1.2: Compiler Design Overview
The need for compilers arises from the need for high-level languages, which are more relevant for problem solving and software development by humans. Moreover, high-level languages are machine independent.
Since development of a compiler is a relatively complex system-development effort, typically having many users and developers, and will be maintained over a life of many years, a formal process should be used for its development.

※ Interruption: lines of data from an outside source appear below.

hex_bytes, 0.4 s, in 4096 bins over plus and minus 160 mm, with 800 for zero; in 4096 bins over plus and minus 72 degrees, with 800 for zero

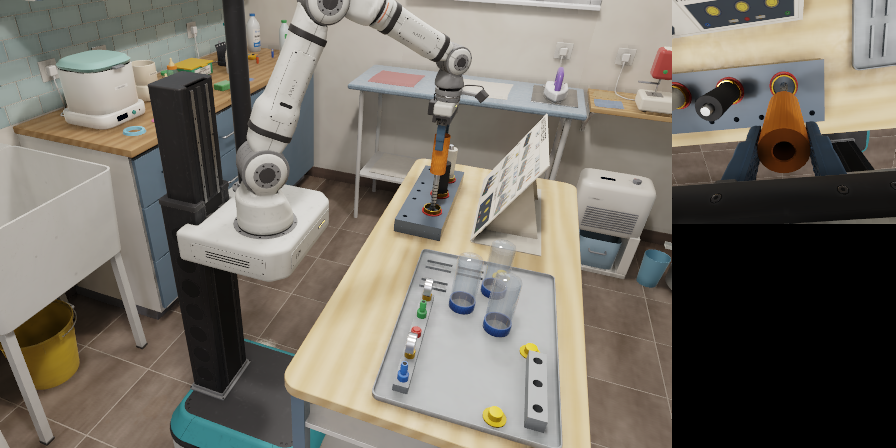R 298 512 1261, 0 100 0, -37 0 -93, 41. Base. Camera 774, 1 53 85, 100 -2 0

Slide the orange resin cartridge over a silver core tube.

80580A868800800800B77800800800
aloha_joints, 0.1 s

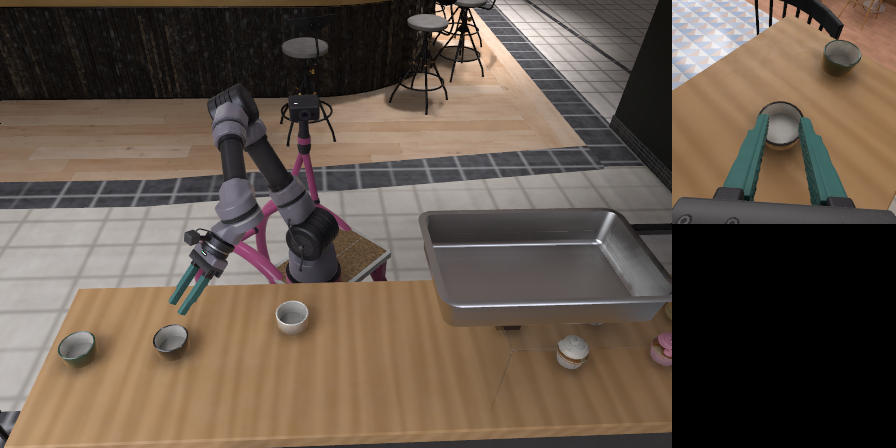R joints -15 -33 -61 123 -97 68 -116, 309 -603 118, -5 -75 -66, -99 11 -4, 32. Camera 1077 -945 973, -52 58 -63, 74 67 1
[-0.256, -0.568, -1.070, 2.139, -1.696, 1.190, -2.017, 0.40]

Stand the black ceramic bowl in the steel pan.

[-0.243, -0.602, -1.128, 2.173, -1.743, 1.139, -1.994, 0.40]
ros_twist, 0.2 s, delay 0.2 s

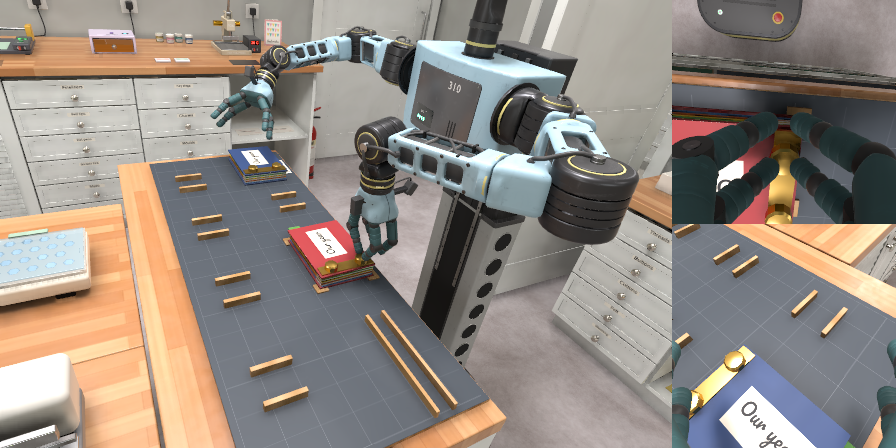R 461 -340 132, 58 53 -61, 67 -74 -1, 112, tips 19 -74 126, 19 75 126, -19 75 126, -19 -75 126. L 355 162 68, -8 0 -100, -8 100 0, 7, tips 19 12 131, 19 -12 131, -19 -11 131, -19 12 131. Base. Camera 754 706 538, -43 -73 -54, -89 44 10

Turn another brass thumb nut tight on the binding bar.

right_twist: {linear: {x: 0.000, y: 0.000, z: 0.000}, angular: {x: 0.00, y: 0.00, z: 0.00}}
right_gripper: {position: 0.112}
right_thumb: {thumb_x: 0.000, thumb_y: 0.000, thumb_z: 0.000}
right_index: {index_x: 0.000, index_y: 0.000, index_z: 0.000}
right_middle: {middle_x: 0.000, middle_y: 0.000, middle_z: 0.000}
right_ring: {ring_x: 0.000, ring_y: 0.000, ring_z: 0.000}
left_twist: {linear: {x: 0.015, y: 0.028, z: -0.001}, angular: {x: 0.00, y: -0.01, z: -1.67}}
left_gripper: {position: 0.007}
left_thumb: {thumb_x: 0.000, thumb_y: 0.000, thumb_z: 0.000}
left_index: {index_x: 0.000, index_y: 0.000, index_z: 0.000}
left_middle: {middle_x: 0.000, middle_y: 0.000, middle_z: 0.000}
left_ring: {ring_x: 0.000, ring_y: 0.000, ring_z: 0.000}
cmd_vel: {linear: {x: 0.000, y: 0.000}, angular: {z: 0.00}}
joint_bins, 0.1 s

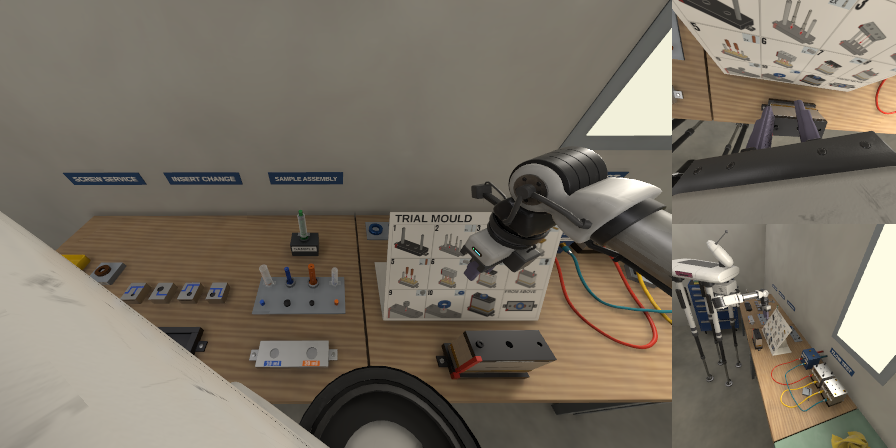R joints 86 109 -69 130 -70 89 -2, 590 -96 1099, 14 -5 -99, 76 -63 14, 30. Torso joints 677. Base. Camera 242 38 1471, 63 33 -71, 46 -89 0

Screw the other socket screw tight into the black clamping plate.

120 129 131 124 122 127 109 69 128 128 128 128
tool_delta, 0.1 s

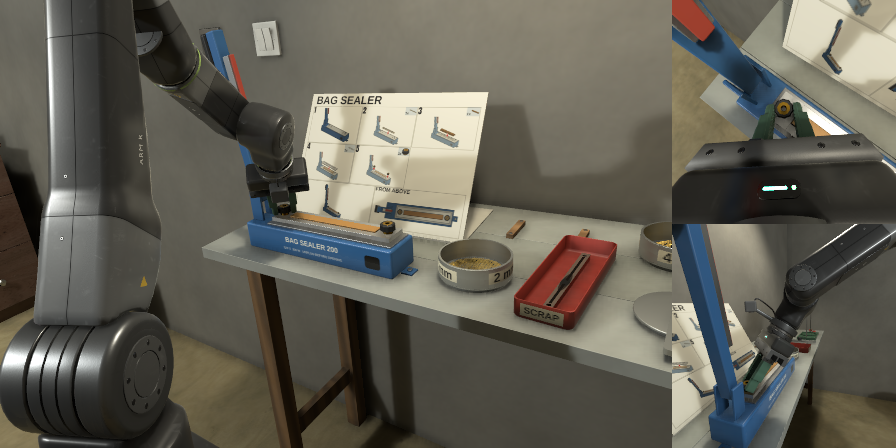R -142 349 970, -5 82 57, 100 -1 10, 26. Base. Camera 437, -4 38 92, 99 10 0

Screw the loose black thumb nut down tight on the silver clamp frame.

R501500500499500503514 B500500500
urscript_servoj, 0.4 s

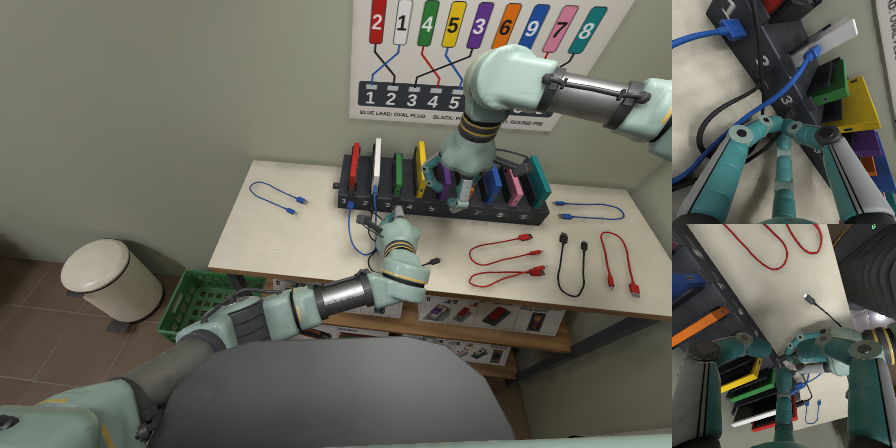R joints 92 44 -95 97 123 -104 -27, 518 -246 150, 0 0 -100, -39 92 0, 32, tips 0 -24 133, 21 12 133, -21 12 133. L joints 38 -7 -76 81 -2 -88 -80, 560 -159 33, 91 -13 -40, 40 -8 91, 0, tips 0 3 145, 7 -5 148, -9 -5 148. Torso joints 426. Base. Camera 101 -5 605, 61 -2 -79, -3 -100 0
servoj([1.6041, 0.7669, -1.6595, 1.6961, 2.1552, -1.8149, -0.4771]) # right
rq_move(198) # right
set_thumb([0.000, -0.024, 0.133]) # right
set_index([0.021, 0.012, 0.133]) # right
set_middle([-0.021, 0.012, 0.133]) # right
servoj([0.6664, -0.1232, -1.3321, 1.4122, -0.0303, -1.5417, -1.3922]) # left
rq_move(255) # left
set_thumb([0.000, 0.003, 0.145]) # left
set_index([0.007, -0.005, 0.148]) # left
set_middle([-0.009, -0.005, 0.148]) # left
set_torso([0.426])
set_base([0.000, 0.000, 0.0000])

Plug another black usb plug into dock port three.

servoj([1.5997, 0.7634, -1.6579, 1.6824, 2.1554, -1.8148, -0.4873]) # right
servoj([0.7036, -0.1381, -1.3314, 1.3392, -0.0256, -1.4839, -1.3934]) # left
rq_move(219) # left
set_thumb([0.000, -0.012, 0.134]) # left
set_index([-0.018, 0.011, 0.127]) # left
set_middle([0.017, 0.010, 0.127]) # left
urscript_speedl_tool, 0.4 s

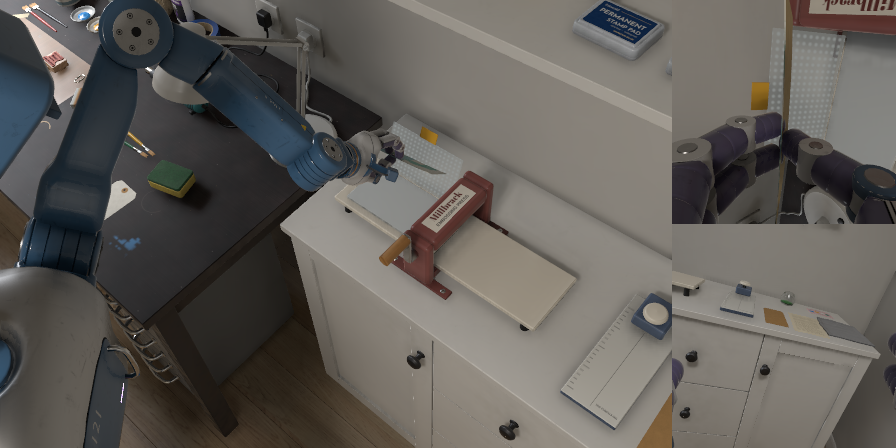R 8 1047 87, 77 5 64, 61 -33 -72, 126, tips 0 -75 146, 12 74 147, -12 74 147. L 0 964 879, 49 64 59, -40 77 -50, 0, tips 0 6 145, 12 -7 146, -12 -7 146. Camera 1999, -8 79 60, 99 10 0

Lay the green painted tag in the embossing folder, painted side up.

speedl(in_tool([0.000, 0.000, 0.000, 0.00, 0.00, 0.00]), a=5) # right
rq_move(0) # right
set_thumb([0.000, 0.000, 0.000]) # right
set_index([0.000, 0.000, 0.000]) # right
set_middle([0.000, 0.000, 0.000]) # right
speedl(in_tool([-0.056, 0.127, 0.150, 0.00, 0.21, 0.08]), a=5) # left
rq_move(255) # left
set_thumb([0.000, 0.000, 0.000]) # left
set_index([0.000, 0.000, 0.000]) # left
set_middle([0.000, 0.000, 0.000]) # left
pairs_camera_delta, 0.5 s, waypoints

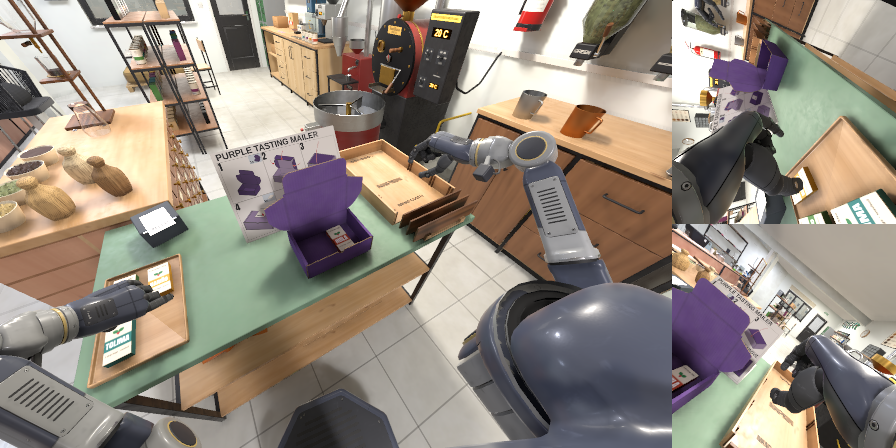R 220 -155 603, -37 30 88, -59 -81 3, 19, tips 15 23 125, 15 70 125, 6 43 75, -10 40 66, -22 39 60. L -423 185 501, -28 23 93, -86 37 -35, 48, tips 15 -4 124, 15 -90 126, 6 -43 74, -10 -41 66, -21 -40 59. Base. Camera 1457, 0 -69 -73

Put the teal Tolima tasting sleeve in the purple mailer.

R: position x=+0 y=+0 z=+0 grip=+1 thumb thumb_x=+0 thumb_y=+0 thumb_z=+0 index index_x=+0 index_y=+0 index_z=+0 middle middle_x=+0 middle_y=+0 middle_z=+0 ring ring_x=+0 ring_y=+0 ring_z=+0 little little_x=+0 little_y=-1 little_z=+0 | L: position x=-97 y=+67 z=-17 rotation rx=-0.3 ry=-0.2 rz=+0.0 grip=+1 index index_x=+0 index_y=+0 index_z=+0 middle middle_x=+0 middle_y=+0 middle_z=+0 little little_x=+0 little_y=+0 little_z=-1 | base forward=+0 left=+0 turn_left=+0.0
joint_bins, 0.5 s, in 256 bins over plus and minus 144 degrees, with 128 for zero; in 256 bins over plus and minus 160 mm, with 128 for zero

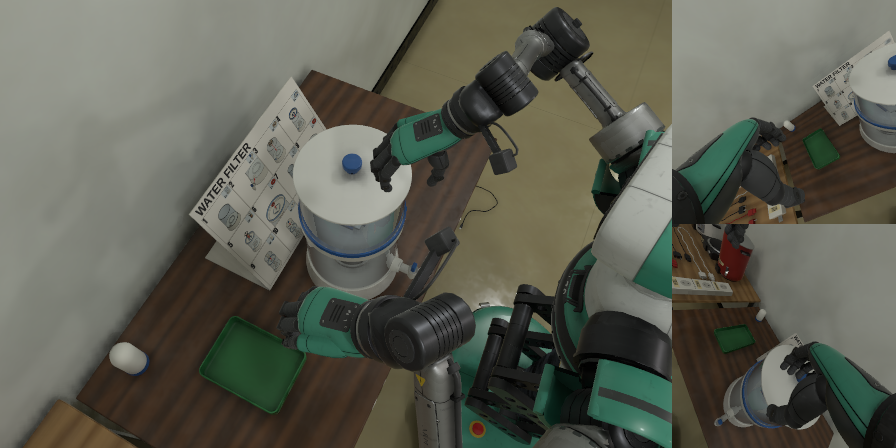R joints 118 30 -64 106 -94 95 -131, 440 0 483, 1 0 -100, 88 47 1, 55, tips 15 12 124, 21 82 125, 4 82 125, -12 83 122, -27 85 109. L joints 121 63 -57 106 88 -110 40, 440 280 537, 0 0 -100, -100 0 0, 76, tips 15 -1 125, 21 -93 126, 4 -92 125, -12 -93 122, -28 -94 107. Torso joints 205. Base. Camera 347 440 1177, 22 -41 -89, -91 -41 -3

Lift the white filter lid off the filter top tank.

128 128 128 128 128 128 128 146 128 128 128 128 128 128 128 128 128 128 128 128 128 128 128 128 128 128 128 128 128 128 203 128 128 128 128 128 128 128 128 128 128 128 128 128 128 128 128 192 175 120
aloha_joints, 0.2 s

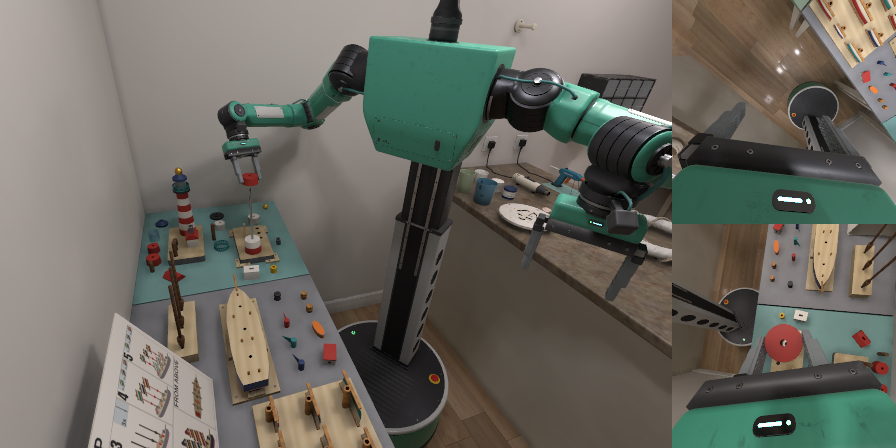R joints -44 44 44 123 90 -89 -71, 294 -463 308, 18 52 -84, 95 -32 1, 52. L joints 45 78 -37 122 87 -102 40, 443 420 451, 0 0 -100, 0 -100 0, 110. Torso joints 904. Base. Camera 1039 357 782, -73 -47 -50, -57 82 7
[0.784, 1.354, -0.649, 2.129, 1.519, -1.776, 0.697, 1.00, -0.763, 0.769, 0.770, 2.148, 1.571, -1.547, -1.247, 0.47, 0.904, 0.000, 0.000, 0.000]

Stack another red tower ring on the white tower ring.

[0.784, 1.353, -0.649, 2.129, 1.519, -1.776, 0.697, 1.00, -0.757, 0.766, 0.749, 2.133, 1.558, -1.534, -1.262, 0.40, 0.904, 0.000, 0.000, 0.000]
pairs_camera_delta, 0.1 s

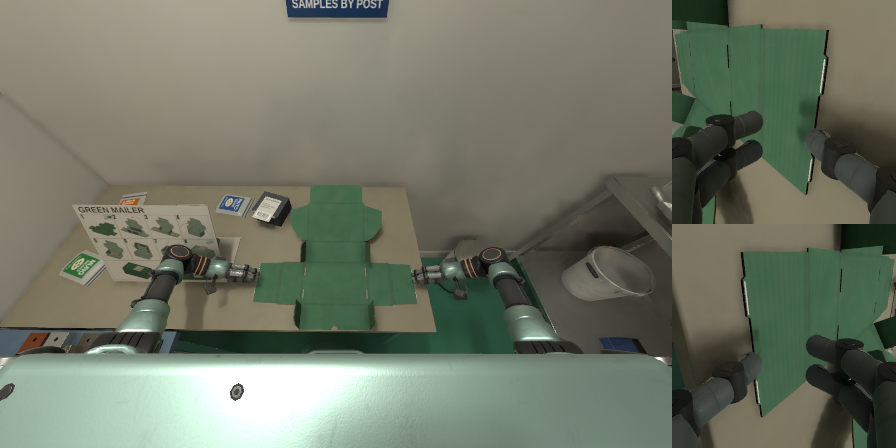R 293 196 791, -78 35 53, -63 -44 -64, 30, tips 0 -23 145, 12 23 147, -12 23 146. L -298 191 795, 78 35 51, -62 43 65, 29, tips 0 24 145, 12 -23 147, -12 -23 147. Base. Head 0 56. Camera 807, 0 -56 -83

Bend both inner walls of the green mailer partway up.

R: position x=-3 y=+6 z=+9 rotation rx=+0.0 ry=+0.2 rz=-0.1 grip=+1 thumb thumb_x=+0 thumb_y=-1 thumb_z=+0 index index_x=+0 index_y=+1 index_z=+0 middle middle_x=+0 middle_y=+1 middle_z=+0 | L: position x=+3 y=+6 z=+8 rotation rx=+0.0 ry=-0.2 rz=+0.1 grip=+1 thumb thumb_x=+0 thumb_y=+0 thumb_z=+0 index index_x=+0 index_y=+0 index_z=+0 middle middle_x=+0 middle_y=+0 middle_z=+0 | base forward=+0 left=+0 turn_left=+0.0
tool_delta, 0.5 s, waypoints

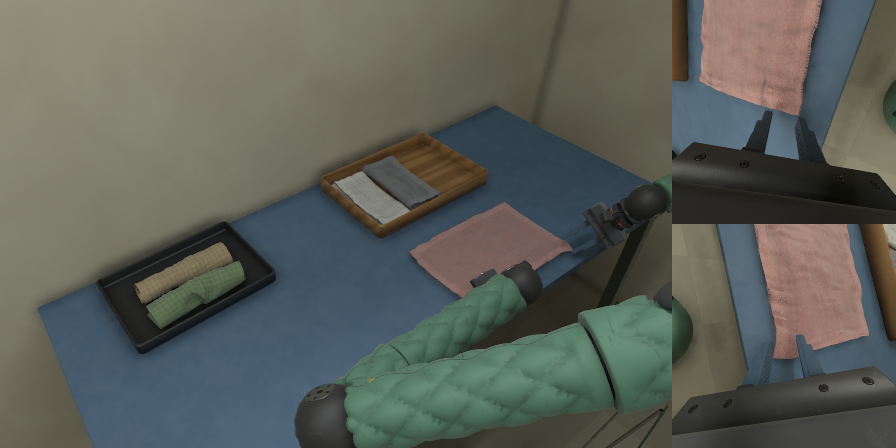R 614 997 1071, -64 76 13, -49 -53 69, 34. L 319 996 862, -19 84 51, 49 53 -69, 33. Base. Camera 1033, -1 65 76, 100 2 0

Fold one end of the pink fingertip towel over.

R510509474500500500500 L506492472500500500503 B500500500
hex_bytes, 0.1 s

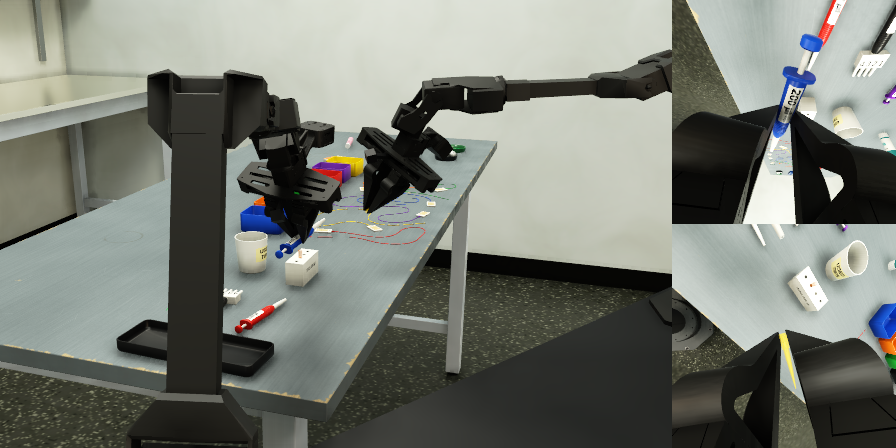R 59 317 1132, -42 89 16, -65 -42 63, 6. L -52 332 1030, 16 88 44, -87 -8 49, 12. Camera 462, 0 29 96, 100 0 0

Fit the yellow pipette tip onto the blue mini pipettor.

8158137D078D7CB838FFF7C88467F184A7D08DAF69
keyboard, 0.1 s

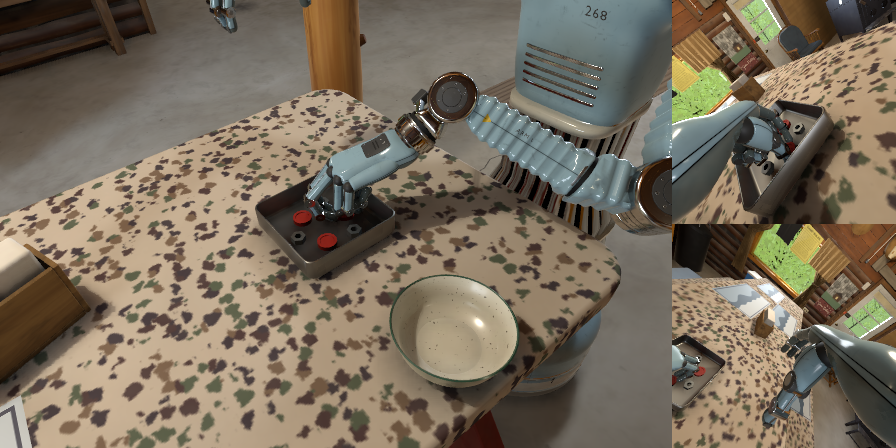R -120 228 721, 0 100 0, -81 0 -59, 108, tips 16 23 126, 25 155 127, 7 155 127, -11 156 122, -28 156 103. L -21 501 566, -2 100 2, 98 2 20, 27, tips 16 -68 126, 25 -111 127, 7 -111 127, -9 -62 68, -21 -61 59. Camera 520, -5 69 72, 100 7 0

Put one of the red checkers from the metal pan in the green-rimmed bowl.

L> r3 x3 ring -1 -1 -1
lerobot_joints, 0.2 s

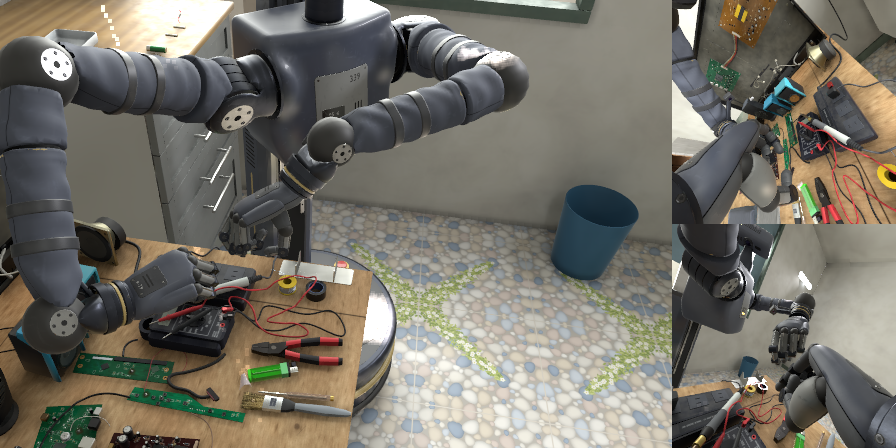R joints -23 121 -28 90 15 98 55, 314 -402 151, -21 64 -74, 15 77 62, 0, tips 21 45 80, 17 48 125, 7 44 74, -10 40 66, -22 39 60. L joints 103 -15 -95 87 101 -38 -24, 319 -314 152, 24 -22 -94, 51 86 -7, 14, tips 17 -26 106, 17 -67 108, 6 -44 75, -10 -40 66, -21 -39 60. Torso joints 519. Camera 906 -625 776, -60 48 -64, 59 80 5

The development process should extend from requirements through verification and validation, and should include reviews, tests, analysis and measures, quality assurance, configuration control, and key documentation. The development process is a part of the overall system life cycle process, which additionally, includes deployment, maintenance, disposal and archival storage. The compiler development process should consist of procedures for writing and documenting the needs and requirements, the architecture and design, construction, integration, and verification and validation of the compiler. Documentation should also include the formal foundations and techniques used, tradeoffs made, alternatives evaluated, and the chosen alternative for design or implementation. Full coverage of all of these in detail is beyond the scope of this course. As we proceed through this course, however, we include high-level needs, requirements, functions, performance considerations, and verification and validation issues for a compiler and its parts.
1.2.1: One-Pass vs. Multi-Pass
Read the paragraph on one-pass and multi-pass compilers. This distinction was more relevant in the early days of computing, when computer memory was limited and processing time was much slower compared to current computers.
A "pass" refers to reading and processing the input, i.e., source or source representation. A one-pass compiler is simpler to implement. However, more sophisticated processing, such as optimizations, may require multiple passes over the source representation.
The compiler is composed of components, which perform the steps of the compilation process. Some of the components may make a separate pass over the source representation--thus, the name of multi-pass. Multi-pass compilers are used for translating more complex languages (for example, high-level language to high-level language), and for performing more complete optimizations. Moreover, multi-pass compilers are easier to verify and validate, because testing and proof of correctness can be accomplished for the smaller components. Multi-pass compilers are also used for translation to an assembler or machine language for a theoretical machine, and for translation to an intermediate representation such as bytecode. Bytecode, or pcode (portable code), is a compact encoding that uses a one-byte instruction, and parameters for data or addresses, to represent the results of syntax and semantic analysis. The bytecode or pcode is independent of a particular machine. It is executed by a virtual machine residing on the target machine.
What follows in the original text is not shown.